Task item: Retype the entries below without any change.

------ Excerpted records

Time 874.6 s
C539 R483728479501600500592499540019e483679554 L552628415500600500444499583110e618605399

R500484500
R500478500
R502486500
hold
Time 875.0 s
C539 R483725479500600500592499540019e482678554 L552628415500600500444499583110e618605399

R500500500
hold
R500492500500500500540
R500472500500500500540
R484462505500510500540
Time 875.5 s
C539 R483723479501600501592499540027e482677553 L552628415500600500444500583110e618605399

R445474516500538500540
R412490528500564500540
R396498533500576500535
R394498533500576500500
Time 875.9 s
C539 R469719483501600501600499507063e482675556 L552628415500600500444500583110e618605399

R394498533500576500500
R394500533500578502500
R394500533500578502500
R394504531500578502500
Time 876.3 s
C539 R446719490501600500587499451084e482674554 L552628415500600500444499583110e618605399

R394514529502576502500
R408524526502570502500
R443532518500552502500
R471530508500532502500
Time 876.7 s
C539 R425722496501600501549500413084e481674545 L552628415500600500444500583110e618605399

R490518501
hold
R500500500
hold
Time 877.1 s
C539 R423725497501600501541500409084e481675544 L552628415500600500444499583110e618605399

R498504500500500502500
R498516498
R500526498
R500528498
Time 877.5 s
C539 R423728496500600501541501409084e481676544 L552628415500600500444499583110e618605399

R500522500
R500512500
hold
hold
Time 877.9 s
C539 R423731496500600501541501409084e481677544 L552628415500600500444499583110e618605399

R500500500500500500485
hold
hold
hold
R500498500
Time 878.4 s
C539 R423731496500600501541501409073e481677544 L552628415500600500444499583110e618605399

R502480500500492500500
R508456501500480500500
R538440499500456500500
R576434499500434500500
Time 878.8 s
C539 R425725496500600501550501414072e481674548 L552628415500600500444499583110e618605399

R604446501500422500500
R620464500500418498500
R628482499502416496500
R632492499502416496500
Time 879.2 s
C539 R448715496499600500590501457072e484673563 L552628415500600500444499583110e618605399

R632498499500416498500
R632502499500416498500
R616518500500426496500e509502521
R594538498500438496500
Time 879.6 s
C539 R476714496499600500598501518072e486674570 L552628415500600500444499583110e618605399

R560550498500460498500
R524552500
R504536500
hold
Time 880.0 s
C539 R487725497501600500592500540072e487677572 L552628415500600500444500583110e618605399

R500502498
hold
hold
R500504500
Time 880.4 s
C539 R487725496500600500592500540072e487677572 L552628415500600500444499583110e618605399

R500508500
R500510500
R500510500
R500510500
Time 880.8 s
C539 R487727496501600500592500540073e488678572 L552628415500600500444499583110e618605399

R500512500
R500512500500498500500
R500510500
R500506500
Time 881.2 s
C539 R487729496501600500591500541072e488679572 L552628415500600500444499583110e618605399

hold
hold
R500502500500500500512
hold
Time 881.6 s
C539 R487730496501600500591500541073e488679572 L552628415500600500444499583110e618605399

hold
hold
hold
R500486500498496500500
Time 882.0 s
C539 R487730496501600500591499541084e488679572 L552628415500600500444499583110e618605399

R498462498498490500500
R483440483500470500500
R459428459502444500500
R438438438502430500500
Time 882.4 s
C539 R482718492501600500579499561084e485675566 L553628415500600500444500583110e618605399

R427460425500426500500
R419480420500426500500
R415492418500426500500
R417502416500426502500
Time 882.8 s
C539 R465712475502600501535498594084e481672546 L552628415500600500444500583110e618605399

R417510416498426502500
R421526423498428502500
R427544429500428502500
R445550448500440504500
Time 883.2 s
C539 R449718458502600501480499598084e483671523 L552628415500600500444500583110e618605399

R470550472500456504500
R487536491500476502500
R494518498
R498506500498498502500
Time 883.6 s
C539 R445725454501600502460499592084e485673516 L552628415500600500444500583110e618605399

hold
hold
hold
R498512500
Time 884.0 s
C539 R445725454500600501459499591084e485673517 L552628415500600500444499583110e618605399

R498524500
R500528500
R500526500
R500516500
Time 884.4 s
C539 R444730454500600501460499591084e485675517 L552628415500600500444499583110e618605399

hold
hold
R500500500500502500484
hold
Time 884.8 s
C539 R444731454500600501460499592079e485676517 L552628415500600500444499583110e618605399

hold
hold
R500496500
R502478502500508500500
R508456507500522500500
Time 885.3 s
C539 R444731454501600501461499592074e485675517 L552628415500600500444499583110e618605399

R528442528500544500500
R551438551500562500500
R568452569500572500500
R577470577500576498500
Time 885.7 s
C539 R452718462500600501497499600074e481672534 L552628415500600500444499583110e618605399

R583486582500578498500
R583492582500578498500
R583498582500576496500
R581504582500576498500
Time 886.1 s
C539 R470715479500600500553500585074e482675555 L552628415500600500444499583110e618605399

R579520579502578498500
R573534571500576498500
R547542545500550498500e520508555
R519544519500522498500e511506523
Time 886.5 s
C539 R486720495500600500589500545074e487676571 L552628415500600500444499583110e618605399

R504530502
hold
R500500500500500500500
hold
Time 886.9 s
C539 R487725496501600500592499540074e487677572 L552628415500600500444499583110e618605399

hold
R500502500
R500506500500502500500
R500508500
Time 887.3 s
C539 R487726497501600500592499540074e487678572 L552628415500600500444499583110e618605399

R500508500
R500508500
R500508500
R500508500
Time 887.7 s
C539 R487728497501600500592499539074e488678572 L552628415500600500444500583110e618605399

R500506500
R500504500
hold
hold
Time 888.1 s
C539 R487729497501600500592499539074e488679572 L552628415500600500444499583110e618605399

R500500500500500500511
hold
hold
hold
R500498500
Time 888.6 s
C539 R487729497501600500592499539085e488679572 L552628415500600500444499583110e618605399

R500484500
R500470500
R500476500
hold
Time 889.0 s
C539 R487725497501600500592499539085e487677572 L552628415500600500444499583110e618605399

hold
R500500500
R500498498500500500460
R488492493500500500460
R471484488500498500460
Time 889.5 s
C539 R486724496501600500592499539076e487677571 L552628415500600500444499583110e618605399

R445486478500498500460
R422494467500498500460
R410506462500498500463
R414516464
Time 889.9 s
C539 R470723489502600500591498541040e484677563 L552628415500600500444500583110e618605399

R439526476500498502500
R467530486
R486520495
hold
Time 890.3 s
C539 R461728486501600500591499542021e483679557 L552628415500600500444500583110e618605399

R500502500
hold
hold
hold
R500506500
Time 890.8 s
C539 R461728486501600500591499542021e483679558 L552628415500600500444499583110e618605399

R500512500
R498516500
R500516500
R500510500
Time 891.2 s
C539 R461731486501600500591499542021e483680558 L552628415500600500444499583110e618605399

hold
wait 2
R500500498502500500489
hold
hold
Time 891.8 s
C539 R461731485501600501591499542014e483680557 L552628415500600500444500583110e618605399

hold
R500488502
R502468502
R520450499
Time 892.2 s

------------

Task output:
Time 874.6 s
C539 R483728479501600500592499540019e483679554 L552628415500600500444499583110e618605399

R500484500
R500478500
R502486500
hold
Time 875.0 s
C539 R483725479500600500592499540019e482678554 L552628415500600500444499583110e618605399

R500500500
hold
R500492500500500500540
R500472500500500500540
R484462505500510500540
Time 875.5 s
C539 R483723479501600501592499540027e482677553 L552628415500600500444500583110e618605399

R445474516500538500540
R412490528500564500540
R396498533500576500535
R394498533500576500500
Time 875.9 s
C539 R469719483501600501600499507063e482675556 L552628415500600500444500583110e618605399

R394498533500576500500
R394500533500578502500
R394500533500578502500
R394504531500578502500
Time 876.3 s
C539 R446719490501600500587499451084e482674554 L552628415500600500444499583110e618605399

R394514529502576502500
R408524526502570502500
R443532518500552502500
R471530508500532502500
Time 876.7 s
C539 R425722496501600501549500413084e481674545 L552628415500600500444500583110e618605399

R490518501
hold
R500500500
hold
Time 877.1 s
C539 R423725497501600501541500409084e481675544 L552628415500600500444499583110e618605399

R498504500500500502500
R498516498
R500526498
R500528498
Time 877.5 s
C539 R423728496500600501541501409084e481676544 L552628415500600500444499583110e618605399

R500522500
R500512500
hold
hold
Time 877.9 s
C539 R423731496500600501541501409084e481677544 L552628415500600500444499583110e618605399

R500500500500500500485
hold
hold
hold
R500498500
Time 878.4 s
C539 R423731496500600501541501409073e481677544 L552628415500600500444499583110e618605399

R502480500500492500500
R508456501500480500500
R538440499500456500500
R576434499500434500500
Time 878.8 s
C539 R425725496500600501550501414072e481674548 L552628415500600500444499583110e618605399

R604446501500422500500
R620464500500418498500
R628482499502416496500
R632492499502416496500
Time 879.2 s
C539 R448715496499600500590501457072e484673563 L552628415500600500444499583110e618605399

R632498499500416498500
R632502499500416498500
R616518500500426496500e509502521
R594538498500438496500
Time 879.6 s
C539 R476714496499600500598501518072e486674570 L552628415500600500444499583110e618605399

R560550498500460498500
R524552500
R504536500
hold
Time 880.0 s
C539 R487725497501600500592500540072e487677572 L552628415500600500444500583110e618605399

R500502498
hold
hold
R500504500
Time 880.4 s
C539 R487725496500600500592500540072e487677572 L552628415500600500444499583110e618605399

R500508500
R500510500
R500510500
R500510500
Time 880.8 s
C539 R487727496501600500592500540073e488678572 L552628415500600500444499583110e618605399

R500512500
R500512500500498500500
R500510500
R500506500
Time 881.2 s
C539 R487729496501600500591500541072e488679572 L552628415500600500444499583110e618605399

hold
hold
R500502500500500500512
hold
Time 881.6 s
C539 R487730496501600500591500541073e488679572 L552628415500600500444499583110e618605399

hold
hold
hold
R500486500498496500500
Time 882.0 s
C539 R487730496501600500591499541084e488679572 L552628415500600500444499583110e618605399

R498462498498490500500
R483440483500470500500
R459428459502444500500
R438438438502430500500
Time 882.4 s
C539 R482718492501600500579499561084e485675566 L553628415500600500444500583110e618605399

R427460425500426500500
R419480420500426500500
R415492418500426500500
R417502416500426502500
Time 882.8 s
C539 R465712475502600501535498594084e481672546 L552628415500600500444500583110e618605399

R417510416498426502500
R421526423498428502500
R427544429500428502500
R445550448500440504500
Time 883.2 s
C539 R449718458502600501480499598084e483671523 L552628415500600500444500583110e618605399

R470550472500456504500
R487536491500476502500
R494518498
R498506500498498502500
Time 883.6 s
C539 R445725454501600502460499592084e485673516 L552628415500600500444500583110e618605399

hold
hold
hold
R498512500
Time 884.0 s
C539 R445725454500600501459499591084e485673517 L552628415500600500444499583110e618605399

R498524500
R500528500
R500526500
R500516500
Time 884.4 s
C539 R444730454500600501460499591084e485675517 L552628415500600500444499583110e618605399

hold
hold
R500500500500502500484
hold
Time 884.8 s
C539 R444731454500600501460499592079e485676517 L552628415500600500444499583110e618605399

hold
hold
R500496500
R502478502500508500500
R508456507500522500500
Time 885.3 s
C539 R444731454501600501461499592074e485675517 L552628415500600500444499583110e618605399

R528442528500544500500
R551438551500562500500
R568452569500572500500
R577470577500576498500
Time 885.7 s
C539 R452718462500600501497499600074e481672534 L552628415500600500444499583110e618605399

R583486582500578498500
R583492582500578498500
R583498582500576496500
R581504582500576498500
Time 886.1 s
C539 R470715479500600500553500585074e482675555 L552628415500600500444499583110e618605399

R579520579502578498500
R573534571500576498500
R547542545500550498500e520508555
R519544519500522498500e511506523
Time 886.5 s
C539 R486720495500600500589500545074e487676571 L552628415500600500444499583110e618605399

R504530502
hold
R500500500500500500500
hold
Time 886.9 s
C539 R487725496501600500592499540074e487677572 L552628415500600500444499583110e618605399

hold
R500502500
R500506500500502500500
R500508500
Time 887.3 s
C539 R487726497501600500592499540074e487678572 L552628415500600500444499583110e618605399

R500508500
R500508500
R500508500
R500508500
Time 887.7 s
C539 R487728497501600500592499539074e488678572 L552628415500600500444500583110e618605399

R500506500
R500504500
hold
hold
Time 888.1 s
C539 R487729497501600500592499539074e488679572 L552628415500600500444499583110e618605399

R500500500500500500511
hold
hold
hold
R500498500
Time 888.6 s
C539 R487729497501600500592499539085e488679572 L552628415500600500444499583110e618605399

R500484500
R500470500
R500476500
hold
Time 889.0 s
C539 R487725497501600500592499539085e487677572 L552628415500600500444499583110e618605399

hold
R500500500
R500498498500500500460
R488492493500500500460
R471484488500498500460
Time 889.5 s
C539 R486724496501600500592499539076e487677571 L552628415500600500444499583110e618605399

R445486478500498500460
R422494467500498500460
R410506462500498500463
R414516464
Time 889.9 s
C539 R470723489502600500591498541040e484677563 L552628415500600500444500583110e618605399

R439526476500498502500
R467530486
R486520495
hold
Time 890.3 s
C539 R461728486501600500591499542021e483679557 L552628415500600500444500583110e618605399

R500502500
hold
hold
hold
R500506500
Time 890.8 s
C539 R461728486501600500591499542021e483679558 L552628415500600500444499583110e618605399

R500512500
R498516500
R500516500
R500510500
Time 891.2 s
C539 R461731486501600500591499542021e483680558 L552628415500600500444499583110e618605399

hold
wait 2
R500500498502500500489
hold
hold
Time 891.8 s
C539 R461731485501600501591499542014e483680557 L552628415500600500444500583110e618605399

hold
R500488502
R502468502
R520450499
Time 892.2 s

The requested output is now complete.